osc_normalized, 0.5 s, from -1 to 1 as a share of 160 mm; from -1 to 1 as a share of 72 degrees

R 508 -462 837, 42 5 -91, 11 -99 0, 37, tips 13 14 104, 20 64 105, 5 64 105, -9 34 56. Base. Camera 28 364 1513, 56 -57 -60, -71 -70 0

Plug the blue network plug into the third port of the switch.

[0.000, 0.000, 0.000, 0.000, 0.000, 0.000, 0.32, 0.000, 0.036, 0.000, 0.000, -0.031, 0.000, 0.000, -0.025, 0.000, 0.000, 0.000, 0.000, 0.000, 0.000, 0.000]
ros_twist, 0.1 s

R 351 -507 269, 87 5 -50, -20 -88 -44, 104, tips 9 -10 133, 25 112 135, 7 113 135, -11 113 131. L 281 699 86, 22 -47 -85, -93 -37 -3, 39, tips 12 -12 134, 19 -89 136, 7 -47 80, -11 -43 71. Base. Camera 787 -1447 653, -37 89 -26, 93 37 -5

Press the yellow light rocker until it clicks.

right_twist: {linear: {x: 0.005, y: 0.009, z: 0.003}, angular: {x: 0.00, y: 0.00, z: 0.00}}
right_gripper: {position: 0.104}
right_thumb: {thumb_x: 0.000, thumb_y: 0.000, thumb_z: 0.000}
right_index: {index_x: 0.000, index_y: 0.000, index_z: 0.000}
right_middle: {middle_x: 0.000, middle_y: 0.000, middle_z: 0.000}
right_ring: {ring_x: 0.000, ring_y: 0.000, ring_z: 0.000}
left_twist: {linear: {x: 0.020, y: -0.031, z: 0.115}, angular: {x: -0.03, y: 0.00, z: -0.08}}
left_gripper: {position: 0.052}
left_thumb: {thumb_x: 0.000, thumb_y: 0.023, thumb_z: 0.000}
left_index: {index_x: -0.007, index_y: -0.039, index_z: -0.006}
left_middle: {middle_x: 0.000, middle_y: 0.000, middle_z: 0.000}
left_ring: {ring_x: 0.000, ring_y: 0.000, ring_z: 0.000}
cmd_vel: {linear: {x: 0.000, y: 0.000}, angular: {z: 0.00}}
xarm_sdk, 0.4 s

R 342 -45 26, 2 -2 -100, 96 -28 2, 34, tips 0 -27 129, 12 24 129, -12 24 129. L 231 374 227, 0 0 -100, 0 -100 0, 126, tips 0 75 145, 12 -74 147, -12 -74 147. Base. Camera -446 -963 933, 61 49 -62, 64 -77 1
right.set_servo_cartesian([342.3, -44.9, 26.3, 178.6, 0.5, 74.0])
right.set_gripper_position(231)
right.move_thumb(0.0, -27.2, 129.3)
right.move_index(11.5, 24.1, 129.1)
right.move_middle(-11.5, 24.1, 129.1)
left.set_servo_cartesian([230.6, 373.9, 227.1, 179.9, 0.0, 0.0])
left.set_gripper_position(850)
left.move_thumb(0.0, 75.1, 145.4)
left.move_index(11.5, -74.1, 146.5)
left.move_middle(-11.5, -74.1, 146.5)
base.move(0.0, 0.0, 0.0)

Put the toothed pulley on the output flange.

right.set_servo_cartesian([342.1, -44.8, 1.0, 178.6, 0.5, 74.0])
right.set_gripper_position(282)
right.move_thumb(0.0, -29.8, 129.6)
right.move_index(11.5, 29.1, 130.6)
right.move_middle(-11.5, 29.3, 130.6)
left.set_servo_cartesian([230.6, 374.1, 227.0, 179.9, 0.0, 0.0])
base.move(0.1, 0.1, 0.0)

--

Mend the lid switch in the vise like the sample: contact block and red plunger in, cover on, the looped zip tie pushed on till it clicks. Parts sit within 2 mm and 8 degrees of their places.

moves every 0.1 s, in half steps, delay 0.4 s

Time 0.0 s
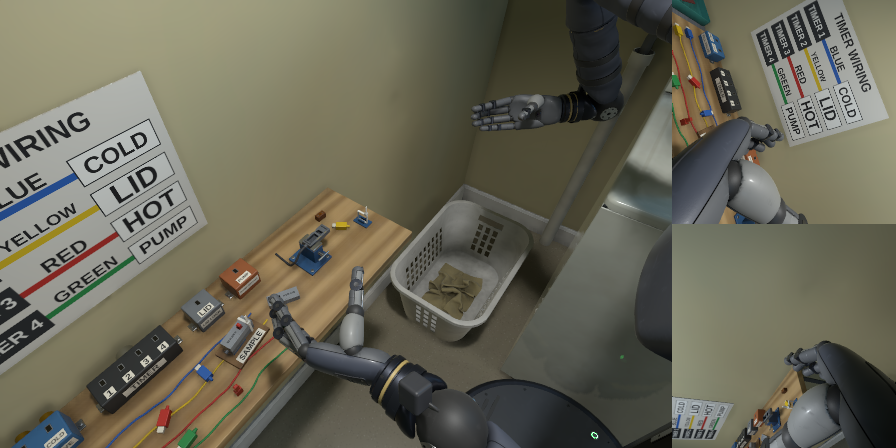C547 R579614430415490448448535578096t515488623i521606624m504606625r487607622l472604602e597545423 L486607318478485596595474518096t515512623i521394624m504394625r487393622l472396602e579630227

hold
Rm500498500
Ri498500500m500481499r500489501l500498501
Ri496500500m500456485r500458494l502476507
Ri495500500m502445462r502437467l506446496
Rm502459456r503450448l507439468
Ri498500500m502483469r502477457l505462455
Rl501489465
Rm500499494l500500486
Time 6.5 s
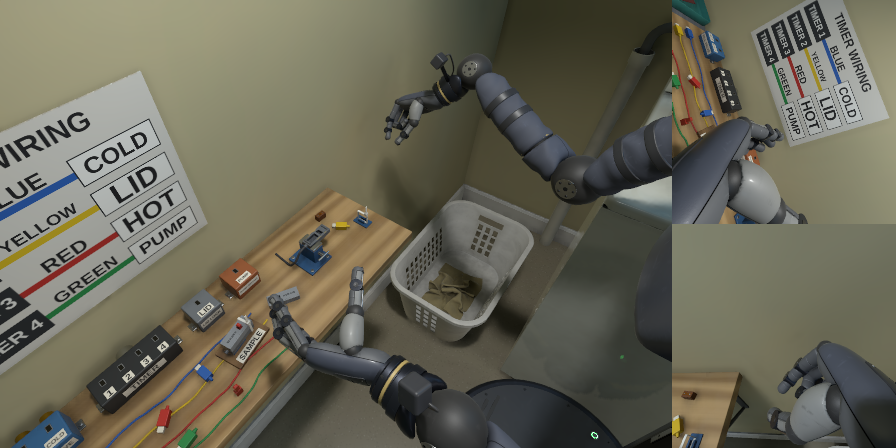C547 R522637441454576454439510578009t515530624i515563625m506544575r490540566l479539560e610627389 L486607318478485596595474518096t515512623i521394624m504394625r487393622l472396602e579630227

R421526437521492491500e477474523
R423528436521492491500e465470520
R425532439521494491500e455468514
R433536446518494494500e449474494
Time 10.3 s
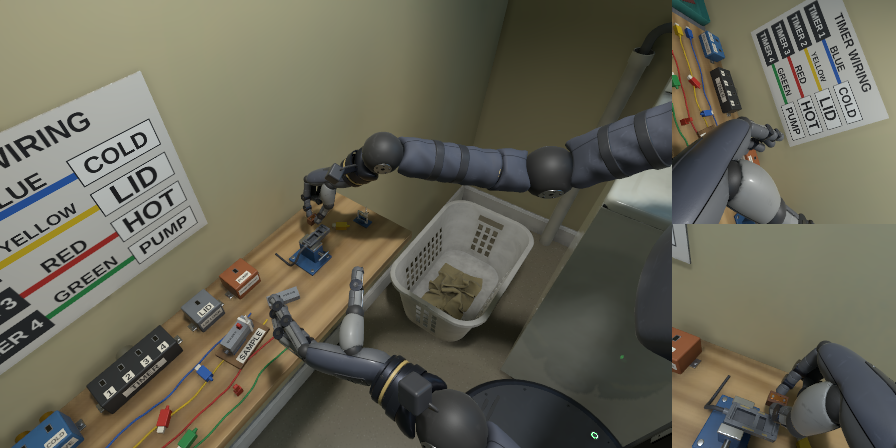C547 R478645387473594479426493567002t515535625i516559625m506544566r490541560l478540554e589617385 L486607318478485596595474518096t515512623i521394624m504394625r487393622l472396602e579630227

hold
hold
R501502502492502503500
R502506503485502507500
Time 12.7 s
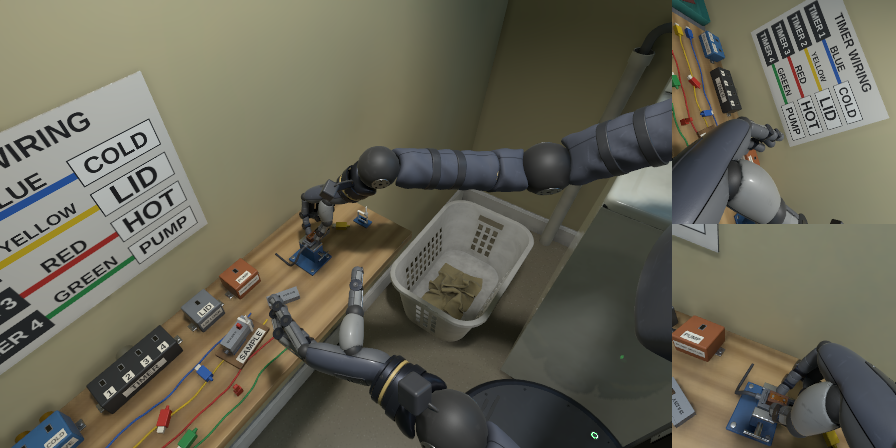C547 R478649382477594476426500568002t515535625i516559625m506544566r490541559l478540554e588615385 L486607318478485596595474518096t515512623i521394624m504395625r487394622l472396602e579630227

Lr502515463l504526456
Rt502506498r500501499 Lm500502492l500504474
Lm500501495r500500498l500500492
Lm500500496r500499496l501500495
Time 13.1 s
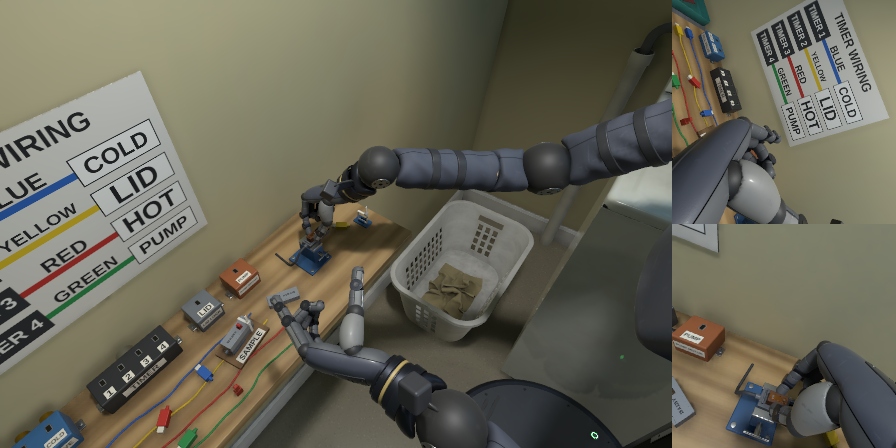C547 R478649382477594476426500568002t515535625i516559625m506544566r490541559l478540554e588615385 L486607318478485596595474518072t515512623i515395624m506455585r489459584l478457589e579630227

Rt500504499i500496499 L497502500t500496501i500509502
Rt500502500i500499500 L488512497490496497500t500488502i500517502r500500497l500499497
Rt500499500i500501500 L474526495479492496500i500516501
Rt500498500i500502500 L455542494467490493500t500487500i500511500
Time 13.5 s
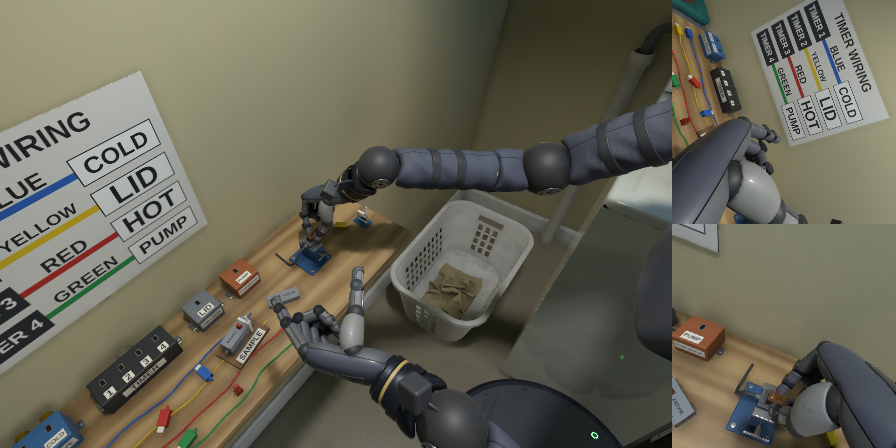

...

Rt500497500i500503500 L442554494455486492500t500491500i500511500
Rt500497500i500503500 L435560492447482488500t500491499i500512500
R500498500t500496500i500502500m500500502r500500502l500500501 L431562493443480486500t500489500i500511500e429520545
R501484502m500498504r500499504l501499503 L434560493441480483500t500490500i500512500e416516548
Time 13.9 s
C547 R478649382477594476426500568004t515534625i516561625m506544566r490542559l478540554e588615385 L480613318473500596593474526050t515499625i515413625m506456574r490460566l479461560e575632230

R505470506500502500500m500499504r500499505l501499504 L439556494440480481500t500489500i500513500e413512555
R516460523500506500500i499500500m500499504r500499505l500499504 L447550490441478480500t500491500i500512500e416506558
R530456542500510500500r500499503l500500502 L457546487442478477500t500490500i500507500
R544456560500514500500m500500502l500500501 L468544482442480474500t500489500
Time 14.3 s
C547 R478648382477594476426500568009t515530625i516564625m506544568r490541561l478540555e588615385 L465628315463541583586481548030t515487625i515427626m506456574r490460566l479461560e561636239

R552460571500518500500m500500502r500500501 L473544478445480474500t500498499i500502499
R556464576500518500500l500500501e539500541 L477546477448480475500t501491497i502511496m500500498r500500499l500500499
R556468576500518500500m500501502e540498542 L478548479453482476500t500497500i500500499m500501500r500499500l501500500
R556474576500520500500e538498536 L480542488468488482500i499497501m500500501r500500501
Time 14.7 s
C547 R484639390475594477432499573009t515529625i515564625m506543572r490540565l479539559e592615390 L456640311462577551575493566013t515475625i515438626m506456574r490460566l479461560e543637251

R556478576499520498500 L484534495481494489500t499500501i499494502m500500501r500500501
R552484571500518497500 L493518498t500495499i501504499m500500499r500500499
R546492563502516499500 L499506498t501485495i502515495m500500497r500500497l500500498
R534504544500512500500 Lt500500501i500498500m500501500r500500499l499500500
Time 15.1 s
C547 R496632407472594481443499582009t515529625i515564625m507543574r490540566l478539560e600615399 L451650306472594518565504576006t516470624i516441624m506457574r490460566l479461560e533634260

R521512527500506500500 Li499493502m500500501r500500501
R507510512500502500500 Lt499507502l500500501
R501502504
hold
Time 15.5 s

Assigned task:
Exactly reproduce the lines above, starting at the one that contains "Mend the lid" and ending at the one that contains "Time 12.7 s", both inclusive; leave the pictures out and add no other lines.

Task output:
Mend the lid switch in the vise like the sample: contact block and red plunger in, cover on, the looped zip tie pushed on till it clicks. Parts sit within 2 mm and 8 degrees of their places.

moves every 0.1 s, in half steps, delay 0.4 s

Time 0.0 s
C547 R579614430415490448448535578096t515488623i521606624m504606625r487607622l472604602e597545423 L486607318478485596595474518096t515512623i521394624m504394625r487393622l472396602e579630227

hold
Rm500498500
Ri498500500m500481499r500489501l500498501
Ri496500500m500456485r500458494l502476507
Ri495500500m502445462r502437467l506446496
Rm502459456r503450448l507439468
Ri498500500m502483469r502477457l505462455
Rl501489465
Rm500499494l500500486
Time 6.5 s
C547 R522637441454576454439510578009t515530624i515563625m506544575r490540566l479539560e610627389 L486607318478485596595474518096t515512623i521394624m504394625r487393622l472396602e579630227

R421526437521492491500e477474523
R423528436521492491500e465470520
R425532439521494491500e455468514
R433536446518494494500e449474494
Time 10.3 s
C547 R478645387473594479426493567002t515535625i516559625m506544566r490541560l478540554e589617385 L486607318478485596595474518096t515512623i521394624m504394625r487393622l472396602e579630227

hold
hold
R501502502492502503500
R502506503485502507500
Time 12.7 s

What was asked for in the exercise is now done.